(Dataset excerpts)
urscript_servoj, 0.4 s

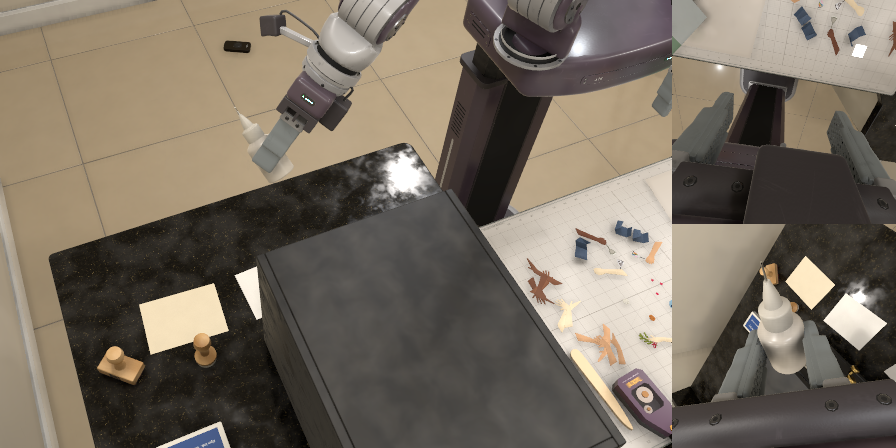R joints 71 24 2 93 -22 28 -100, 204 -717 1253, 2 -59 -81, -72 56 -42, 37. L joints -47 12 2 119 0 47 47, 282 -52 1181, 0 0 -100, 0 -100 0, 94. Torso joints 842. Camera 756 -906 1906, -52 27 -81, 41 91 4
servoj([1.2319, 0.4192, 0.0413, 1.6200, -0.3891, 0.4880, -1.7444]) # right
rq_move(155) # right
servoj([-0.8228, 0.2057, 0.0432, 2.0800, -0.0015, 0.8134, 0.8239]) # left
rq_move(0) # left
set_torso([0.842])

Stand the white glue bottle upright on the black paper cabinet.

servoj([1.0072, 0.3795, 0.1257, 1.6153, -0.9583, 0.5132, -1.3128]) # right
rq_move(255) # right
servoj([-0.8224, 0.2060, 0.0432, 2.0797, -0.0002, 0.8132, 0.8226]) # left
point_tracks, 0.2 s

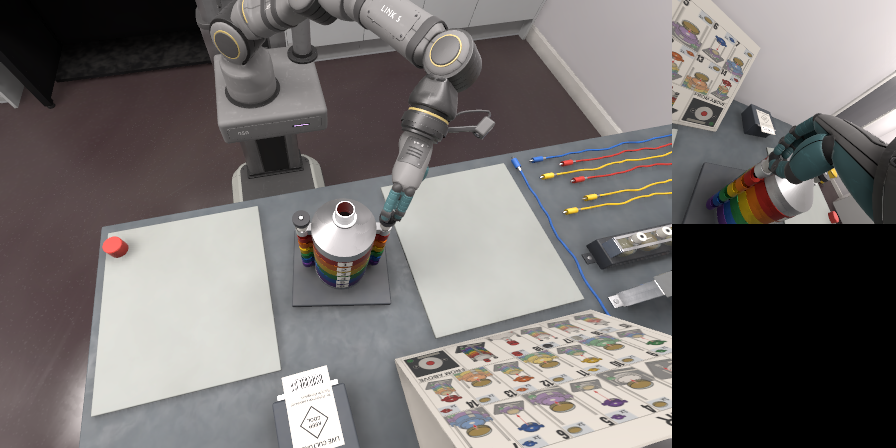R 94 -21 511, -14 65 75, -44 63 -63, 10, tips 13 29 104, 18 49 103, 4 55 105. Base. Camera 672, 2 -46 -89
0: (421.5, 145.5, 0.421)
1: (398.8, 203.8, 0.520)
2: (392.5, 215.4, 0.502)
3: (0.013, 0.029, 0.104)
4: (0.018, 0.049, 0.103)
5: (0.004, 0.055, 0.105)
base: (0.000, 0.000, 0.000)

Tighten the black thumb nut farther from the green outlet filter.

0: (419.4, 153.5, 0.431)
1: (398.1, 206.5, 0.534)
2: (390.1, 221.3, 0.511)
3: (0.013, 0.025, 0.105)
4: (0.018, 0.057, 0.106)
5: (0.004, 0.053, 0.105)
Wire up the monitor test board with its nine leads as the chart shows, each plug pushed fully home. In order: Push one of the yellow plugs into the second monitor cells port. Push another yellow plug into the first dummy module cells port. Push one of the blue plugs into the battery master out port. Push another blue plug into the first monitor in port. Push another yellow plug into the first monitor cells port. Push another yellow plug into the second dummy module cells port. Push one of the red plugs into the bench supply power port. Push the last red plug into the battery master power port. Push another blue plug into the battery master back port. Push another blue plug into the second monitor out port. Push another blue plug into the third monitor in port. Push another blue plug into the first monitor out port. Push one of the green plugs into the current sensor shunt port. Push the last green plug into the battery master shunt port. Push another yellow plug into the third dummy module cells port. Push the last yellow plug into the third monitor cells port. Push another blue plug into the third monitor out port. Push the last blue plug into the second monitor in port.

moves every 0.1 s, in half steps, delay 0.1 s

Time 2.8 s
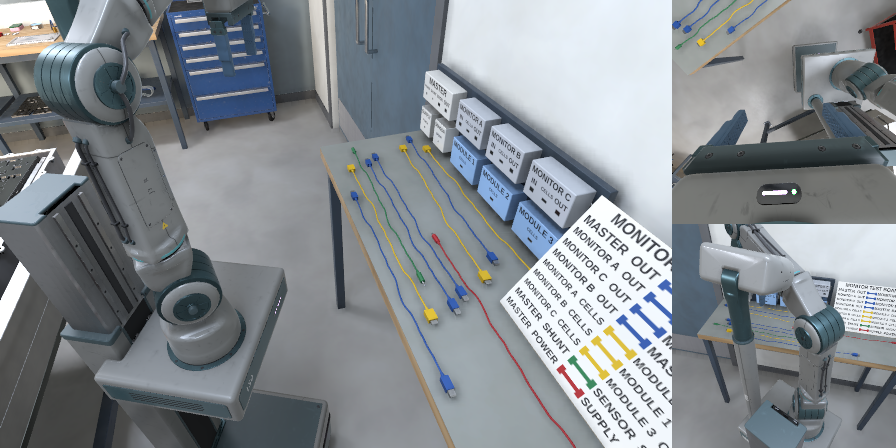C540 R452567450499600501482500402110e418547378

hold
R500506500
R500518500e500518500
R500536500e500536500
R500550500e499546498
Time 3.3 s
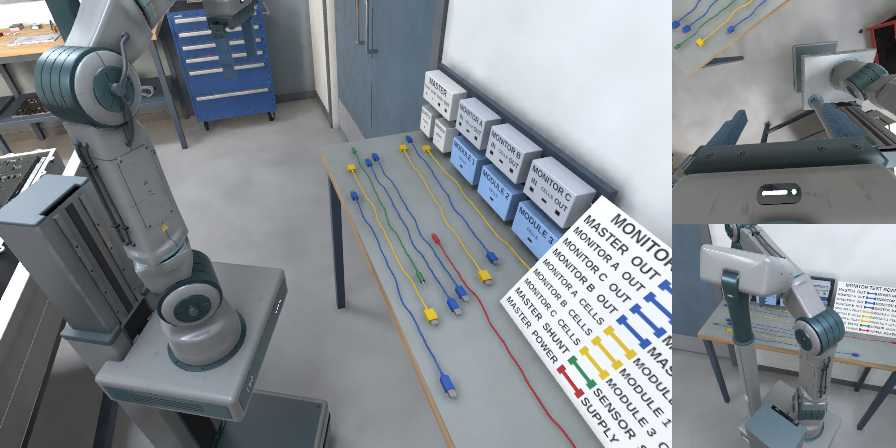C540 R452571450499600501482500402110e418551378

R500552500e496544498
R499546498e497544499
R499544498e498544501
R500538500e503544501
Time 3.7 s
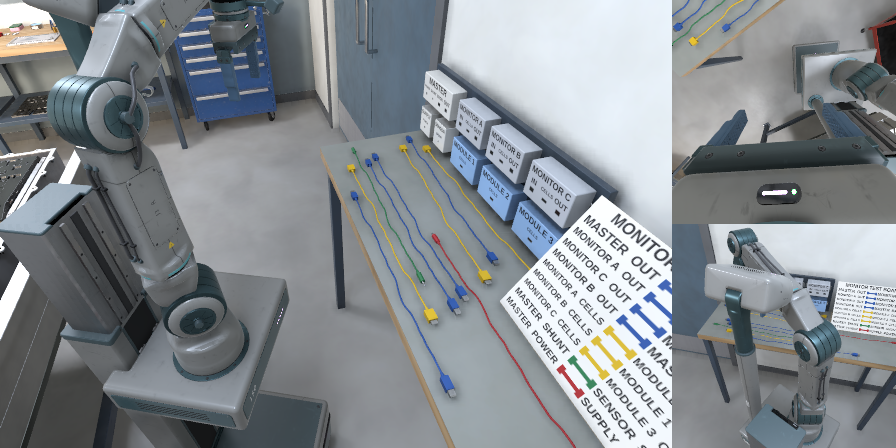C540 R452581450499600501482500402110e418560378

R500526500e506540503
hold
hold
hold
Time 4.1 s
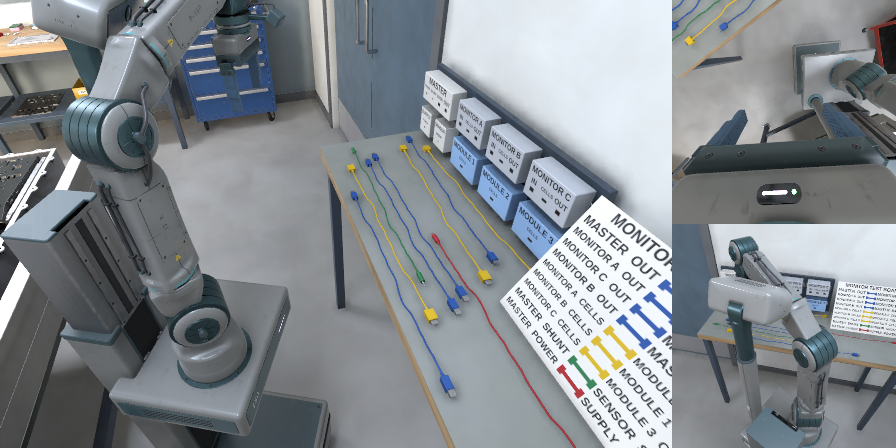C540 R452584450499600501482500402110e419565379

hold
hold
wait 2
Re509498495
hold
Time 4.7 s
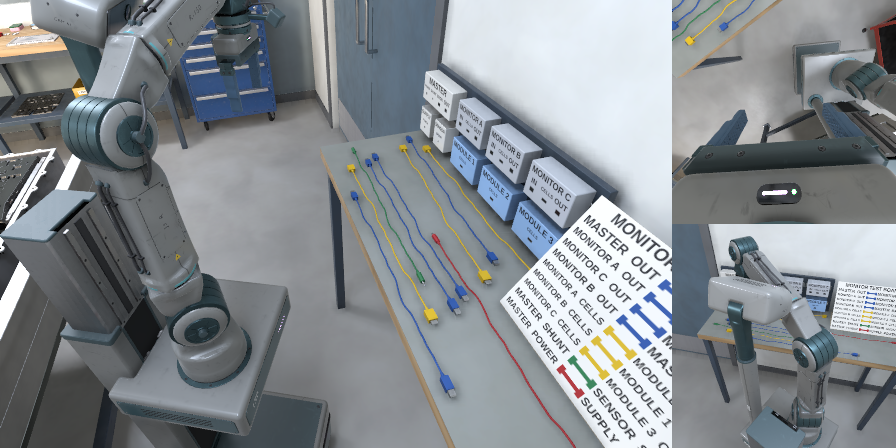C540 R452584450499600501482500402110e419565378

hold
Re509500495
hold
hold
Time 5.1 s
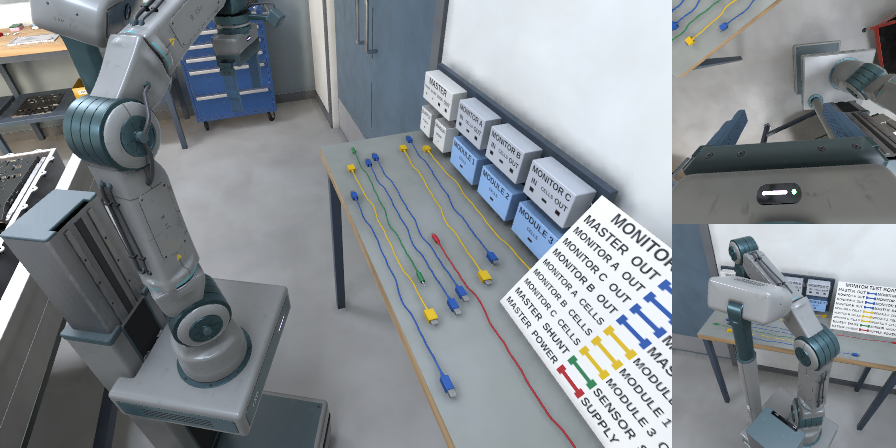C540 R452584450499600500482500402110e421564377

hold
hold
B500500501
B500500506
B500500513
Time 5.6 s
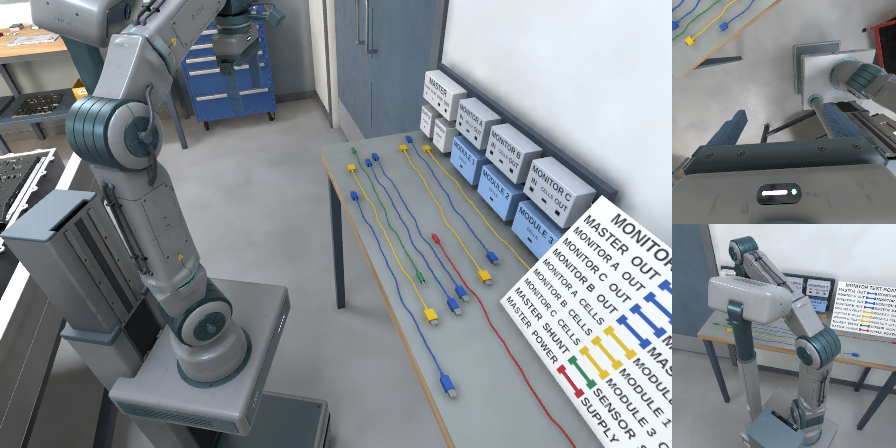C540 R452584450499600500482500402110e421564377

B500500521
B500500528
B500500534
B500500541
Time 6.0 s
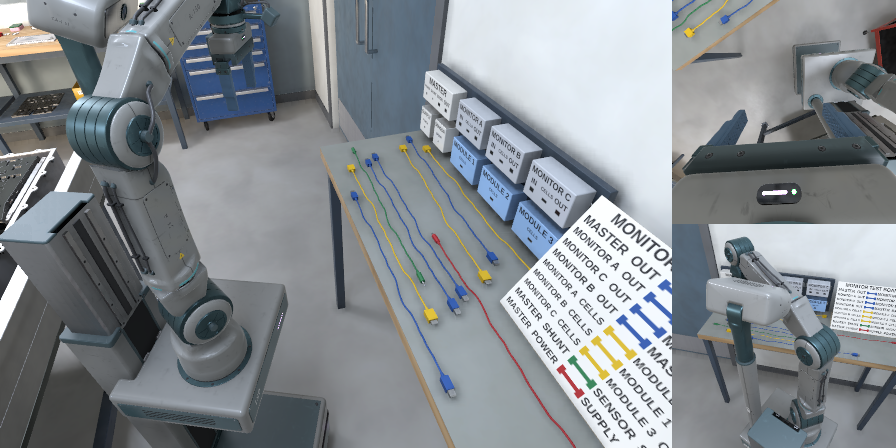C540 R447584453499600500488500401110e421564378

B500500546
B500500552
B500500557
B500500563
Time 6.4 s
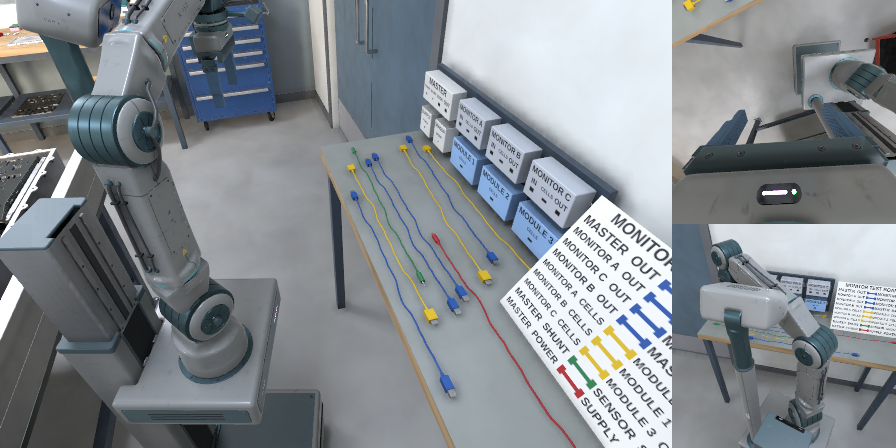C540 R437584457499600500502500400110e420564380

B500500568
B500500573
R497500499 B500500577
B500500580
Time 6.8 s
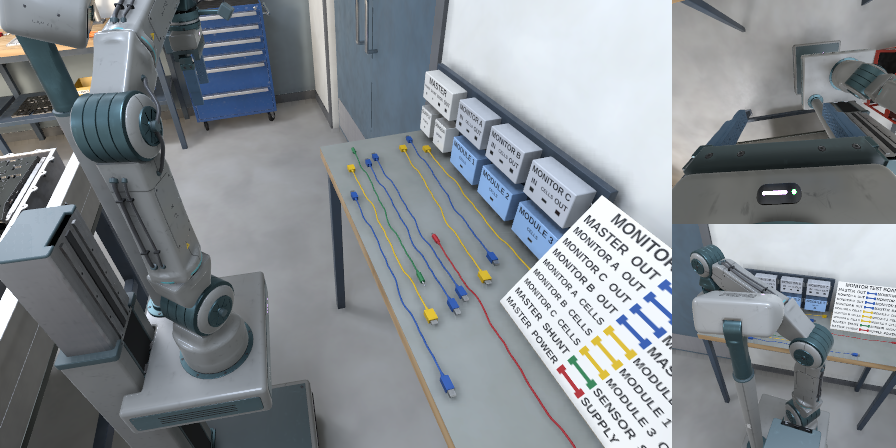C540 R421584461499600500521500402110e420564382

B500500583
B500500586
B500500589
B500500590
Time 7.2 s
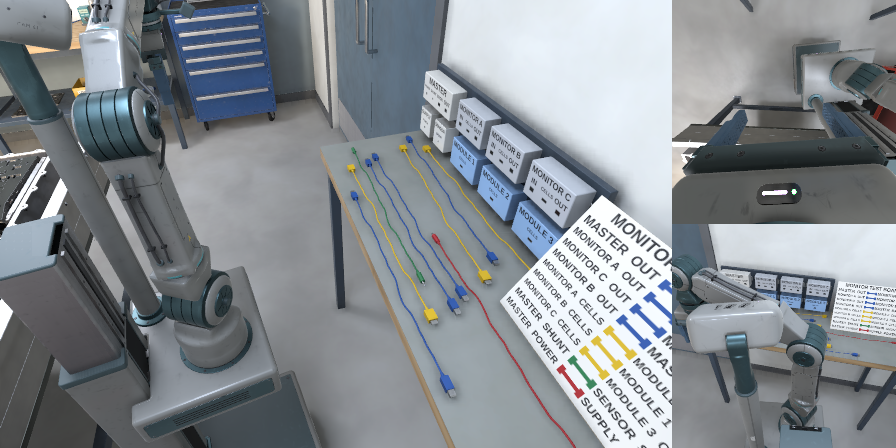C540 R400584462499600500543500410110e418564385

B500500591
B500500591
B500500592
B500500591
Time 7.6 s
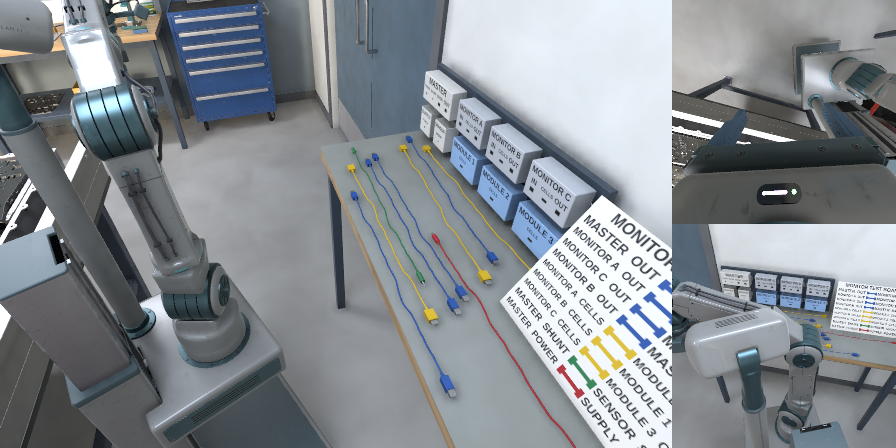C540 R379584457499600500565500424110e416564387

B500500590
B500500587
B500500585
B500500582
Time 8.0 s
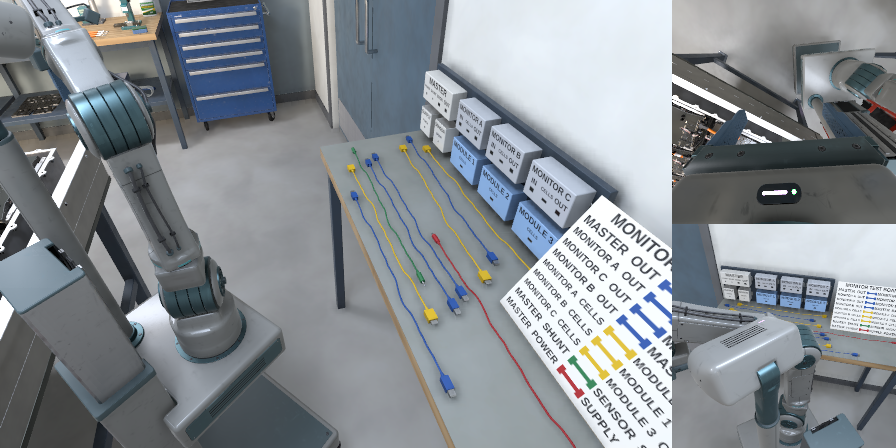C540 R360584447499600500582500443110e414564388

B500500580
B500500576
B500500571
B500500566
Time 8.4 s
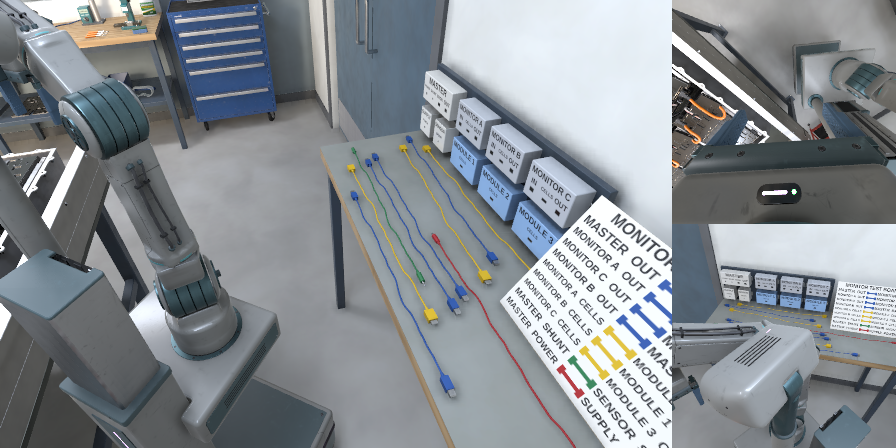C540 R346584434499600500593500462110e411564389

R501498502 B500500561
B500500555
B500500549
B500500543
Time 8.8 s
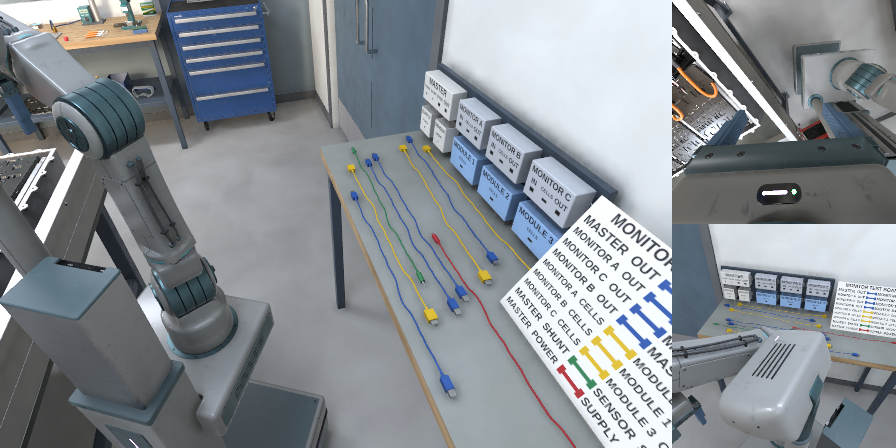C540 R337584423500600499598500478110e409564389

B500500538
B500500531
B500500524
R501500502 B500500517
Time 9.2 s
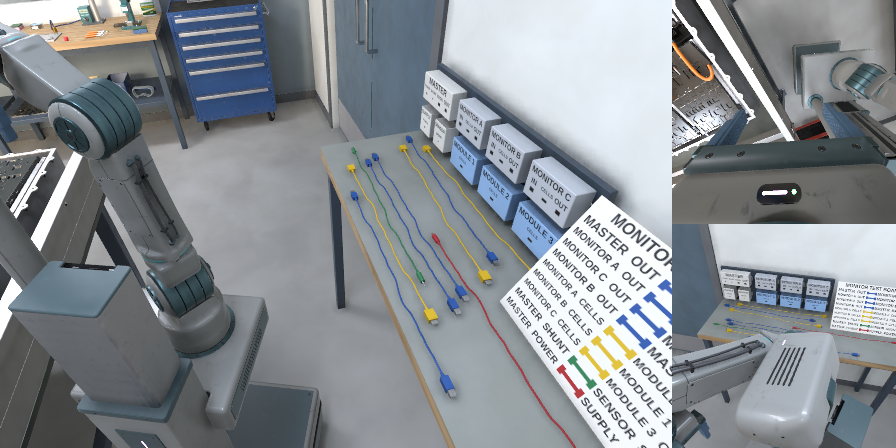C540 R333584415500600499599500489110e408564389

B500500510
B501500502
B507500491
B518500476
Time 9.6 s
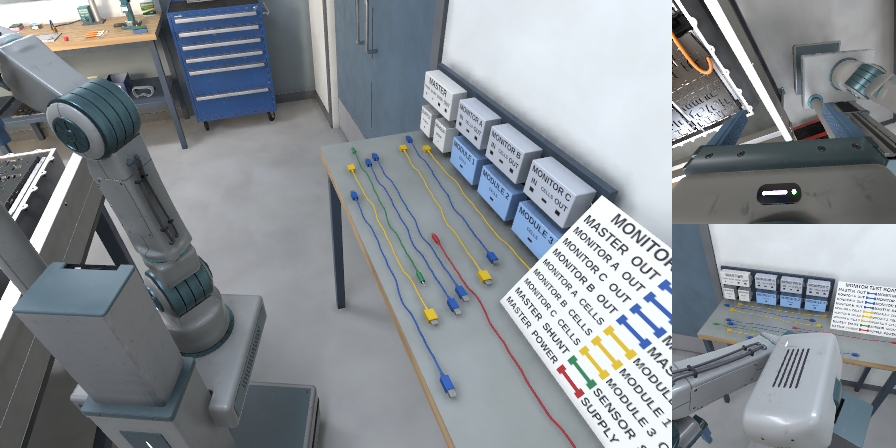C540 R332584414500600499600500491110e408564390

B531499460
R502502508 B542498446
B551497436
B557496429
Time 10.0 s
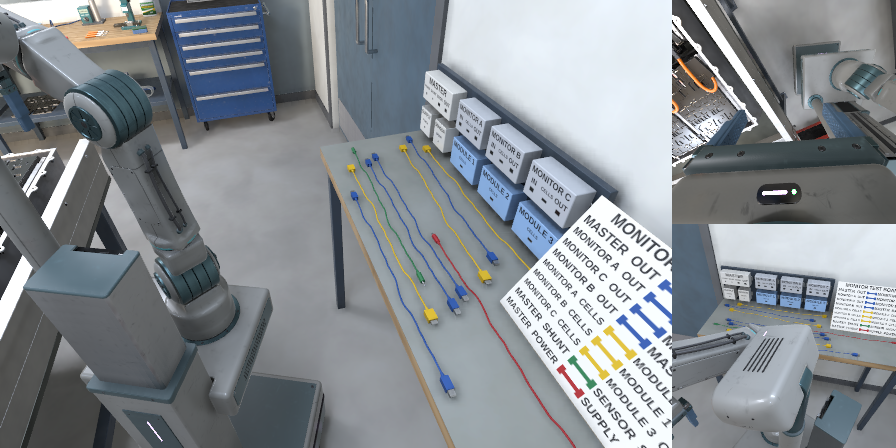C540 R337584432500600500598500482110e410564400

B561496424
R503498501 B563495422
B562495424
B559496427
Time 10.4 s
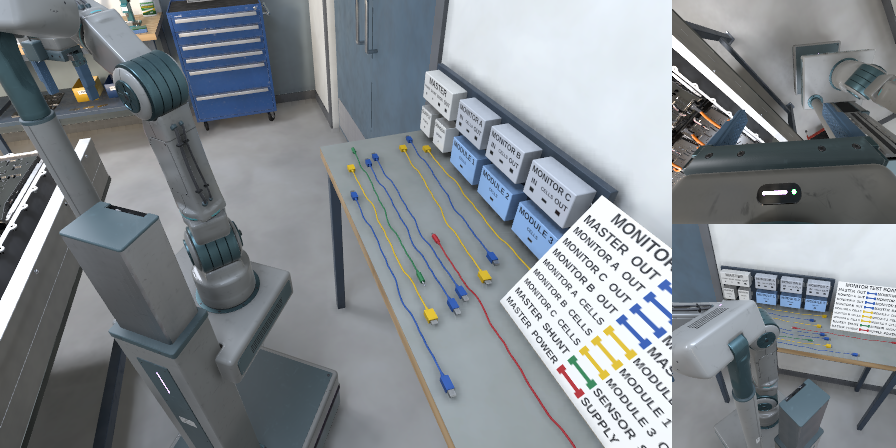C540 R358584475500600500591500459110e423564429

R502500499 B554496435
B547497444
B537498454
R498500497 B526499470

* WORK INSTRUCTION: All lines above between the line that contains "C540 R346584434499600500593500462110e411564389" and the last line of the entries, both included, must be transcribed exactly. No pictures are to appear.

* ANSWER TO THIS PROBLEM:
C540 R346584434499600500593500462110e411564389

R501498502 B500500561
B500500555
B500500549
B500500543
Time 8.8 s
C540 R337584423500600499598500478110e409564389

B500500538
B500500531
B500500524
R501500502 B500500517
Time 9.2 s
C540 R333584415500600499599500489110e408564389

B500500510
B501500502
B507500491
B518500476
Time 9.6 s
C540 R332584414500600499600500491110e408564390

B531499460
R502502508 B542498446
B551497436
B557496429
Time 10.0 s
C540 R337584432500600500598500482110e410564400

B561496424
R503498501 B563495422
B562495424
B559496427
Time 10.4 s
C540 R358584475500600500591500459110e423564429

R502500499 B554496435
B547497444
B537498454
R498500497 B526499470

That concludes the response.